1. Ketz non è un giurista, è un giornalista di guerra, e sembrerebbe non aver studiato la norma né tanto meno aver seguito il dibattito che va avanti da almeno due anni:

“Ero seduto con il fotografo, il videomaker e l'autista di AFP in un ristorante prima di tornare a Baghdad, quando ho letto un articolo sui dibattiti europei dei “diritti connessi”. Questo articolo ha attirato la mia attenzione.”

La sua opinione nascerebbe da un articolo che ha letto su un giornale che, soprattutto se parliamo di carta stampata, sarà probabilmente di parte.

2. Non viene spiegato quale sia il nesso logico diretto tra la riforma e maggiori introiti per i giornalisti. E non viene spiegato perché non c’è.

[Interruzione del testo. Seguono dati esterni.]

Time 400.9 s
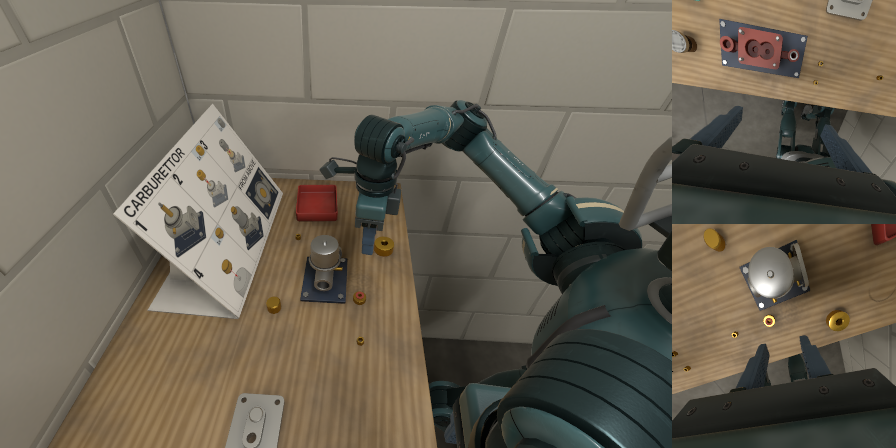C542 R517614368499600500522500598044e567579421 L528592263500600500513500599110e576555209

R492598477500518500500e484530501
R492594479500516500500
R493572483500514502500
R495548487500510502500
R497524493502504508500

“Dobbiamo smettere di credere alla menzogna diffusa da Google e Facebook che la direttiva sui 'diritti connessi' minaccerebbe l’accesso ad Internet gratis. No, Il libero accesso ad Internet durerà perché i giganti della rete, che attualmente usano i contenuti editoriali gratuitamente, possono rimborsare i media senza chiedere ai consumatori di pagare alcunché."

Peccato che sia proprio il contrario. In Spagna hanno applicato una legge simile e Google invece di pagare ha chiuso Google News Spain causando un calo del traffico verso gli stessi giornali che tanto avevano voluto la norma.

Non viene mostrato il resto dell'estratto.